Pedro comparó a los creyentes a extranjeros y peregrinos, o sea, no somos del mundo ni nos quedaremos aquí (1 P. 2:11). Cristo prometió a sus discípulos en el aposento alto la noche antes de morir: “En la casa de mi Padre muchas moradas hay… voy, pues, a preparar lugar para vosotros… vendré otra vez y os tomaré a mí mismo, para que donde yo estoy, vosotros también estéis” (J. 14:2-3).

Pronto espero unir mi canto
Al triunfante y celestial;
Y poder cambiar mi llanto
Por un himno angelical.

La Biblia concluye con una promesa preciosa que describe lo que será la experiencia eterna de los redimidos. Dice así: “Enjugará Dios toda lágrima de los ojos de ellos; y ya no habrá muerte, ni habrá más llanto, ni clamor, ni dolor; porque las primeras cosas pasaron” (Ap. 21:5).
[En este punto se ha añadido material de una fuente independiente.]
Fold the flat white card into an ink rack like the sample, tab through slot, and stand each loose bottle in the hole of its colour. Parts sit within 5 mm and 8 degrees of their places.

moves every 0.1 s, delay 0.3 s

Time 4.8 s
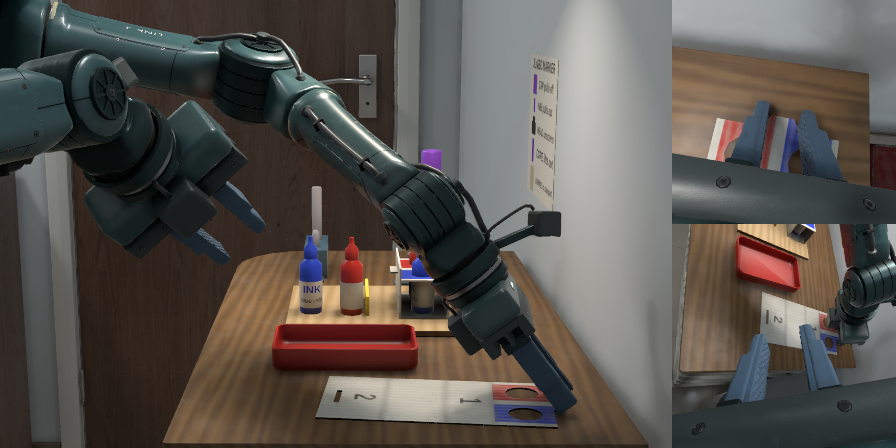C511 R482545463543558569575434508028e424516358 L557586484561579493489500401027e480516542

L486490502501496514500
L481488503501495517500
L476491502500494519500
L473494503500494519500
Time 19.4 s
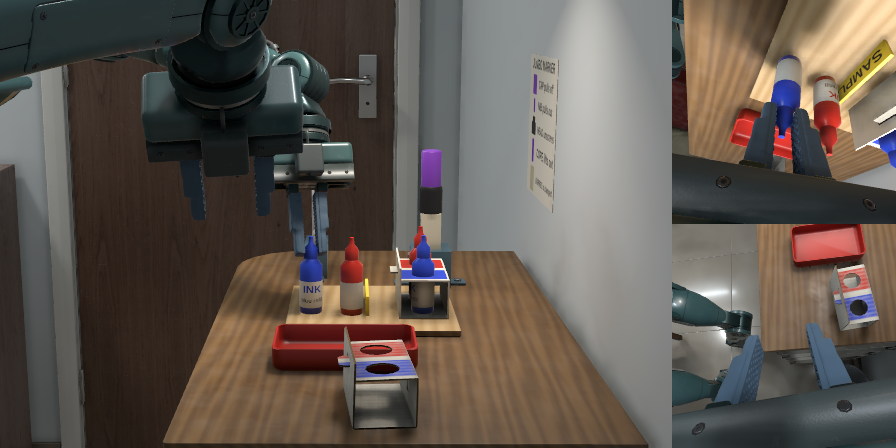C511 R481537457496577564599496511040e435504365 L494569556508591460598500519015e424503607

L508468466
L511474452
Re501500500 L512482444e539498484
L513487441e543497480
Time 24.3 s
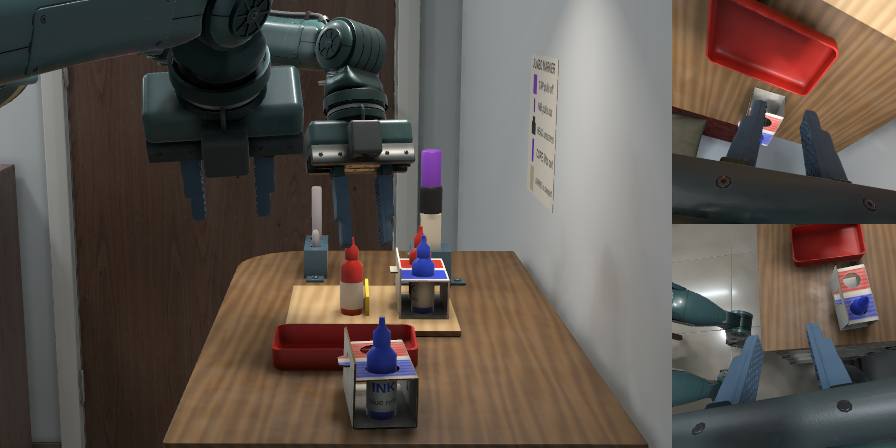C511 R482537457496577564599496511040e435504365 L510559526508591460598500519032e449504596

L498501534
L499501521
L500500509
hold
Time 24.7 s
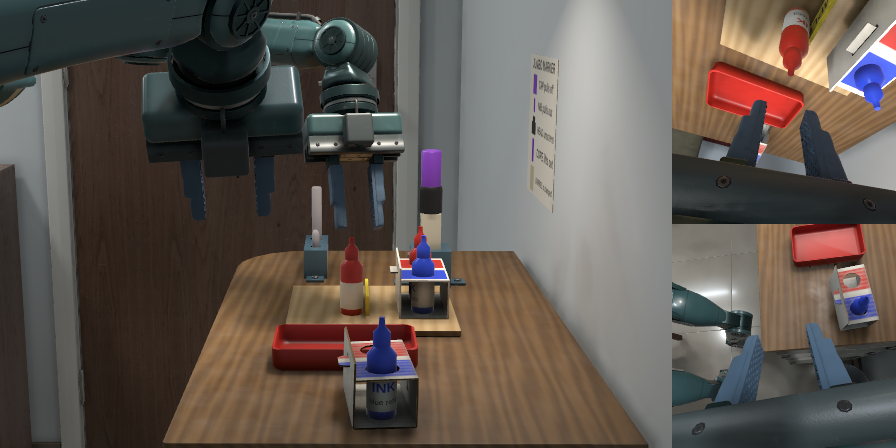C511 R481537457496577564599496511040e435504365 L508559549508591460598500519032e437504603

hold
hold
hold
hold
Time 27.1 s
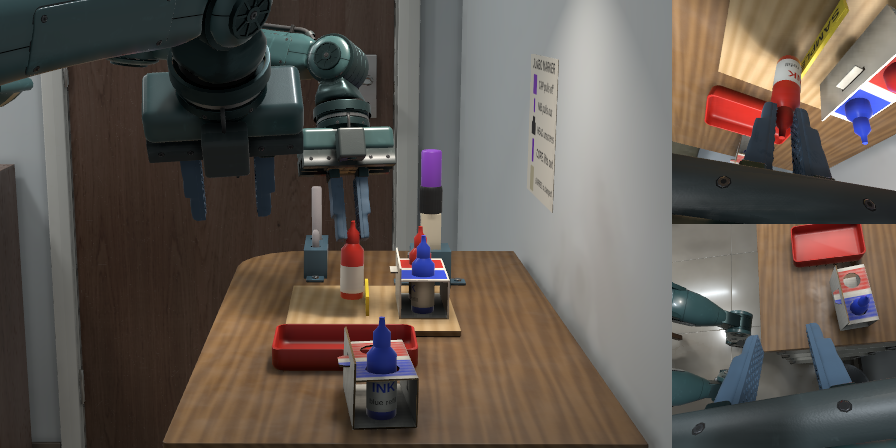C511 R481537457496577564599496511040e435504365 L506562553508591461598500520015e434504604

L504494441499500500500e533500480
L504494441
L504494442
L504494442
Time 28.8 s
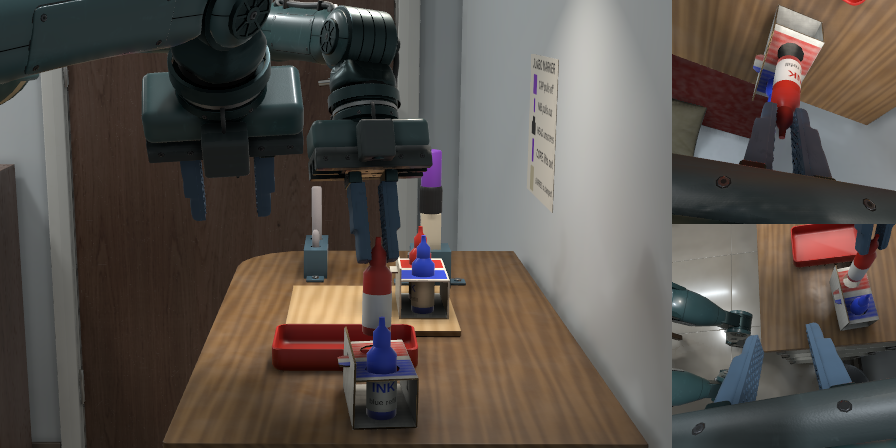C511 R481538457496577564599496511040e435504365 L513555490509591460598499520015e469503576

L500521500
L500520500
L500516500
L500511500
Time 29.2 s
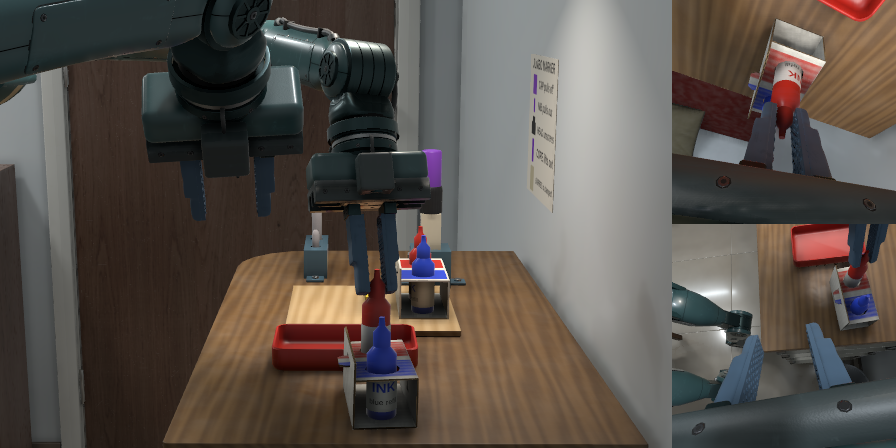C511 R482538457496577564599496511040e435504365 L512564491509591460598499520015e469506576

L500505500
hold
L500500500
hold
Hace unos 40 años a un tío segundo mío en el Canadá le sucedió una terrible tragedia. Estaba vacacionando con su esposa, ambos cristianos, en una ciudad turística en el Canadá. Habían ido a cenar en un restaurante y cruzaban una calle para dirigirse a su auto. No se percataron de que venía un carro en dirección contraria con un hombre ebrio al volante. Ambos fueron atropellados y ella murió instantáneamente. Él sobrevivió, pero por sus heridas y fracturas no pudo asistir al sepelio de su esposa. Unas semanas después me armé de valor para ir a visitarlo en el hospital y ver si podía animarlo. Lloramos un rato y, por fin, el interrumpió el silencio, y dijo algo que no he olvidado: “David, aquí tenemos las preguntas con las lágrimas. Cuando lleguemos al cielo tendremos las respuestas sin las lágrimas”.

Sí, hermano Pedro Grado, gracias por escribir este hermoso himno. Será un número incontable en gloria que también cambiará sus lágrimas por un canto angelical. Mientras tanto, esperamos con paciencia, la mañana de aquel día sin igual.